Peak promoters containing the TATA box are regulated at their transcription initiation step, generally by the assembly of a pre-initiation complex with three additional components: the TATA-associated factors, the so-called mediator complexes, and positive and negative cofactors. We presume that peak promoters containing no TATA box are regulated in a similar way. This transcription system is widely used in various species, and our results suggest that it is unlikely to use epigenetic controls. Thus, broad and peak promoters have distinct systems to regulate gene expression.

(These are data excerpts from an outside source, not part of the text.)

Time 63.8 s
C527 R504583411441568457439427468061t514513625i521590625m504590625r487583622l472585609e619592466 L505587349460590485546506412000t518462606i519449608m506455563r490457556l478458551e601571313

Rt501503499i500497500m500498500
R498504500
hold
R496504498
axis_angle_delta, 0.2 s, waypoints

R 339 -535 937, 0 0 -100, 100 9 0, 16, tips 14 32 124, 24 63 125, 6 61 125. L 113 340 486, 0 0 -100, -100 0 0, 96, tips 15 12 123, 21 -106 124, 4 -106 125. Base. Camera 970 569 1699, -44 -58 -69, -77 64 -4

Throughout this work, we employed widely-accepted definition of peak promoters, i.e. those which initiate transcription within the range of 4 bps. Changing this threshold to 10 bp did not have much effect on the distribution patterns of nucleosomes around broad and peak promoters as shown by Pearson's correlation coefficients between histone distribution pattern around broad promoters (-5000 to 5000 bps with respect to TSS) defined by > 4 bps threshold and that defined by > 10 bps threshold. For H3 distribution patterns, correlation coefficients were 0.99 and 0.94 for broad and peak promoters, respectively. For H3K4me3 distribution patterns, the correlation coefficients were 0.99 for both broad and peak promoters. These results suggest the robustness of the relationships between the imprecision of TSS and patterns of histone distributions.
TATA boxes are used in a wide range of organisms, including prokaryotes, and are thought to be part of an ancient transcriptional system. In contrast, broad promoters are thought to be newly evolved [8
] and have incorporated histone modification systems. Our results showed that peak promoters, which are frequently associated with such ancient TATA boxes, have not incorporated histone modification systems.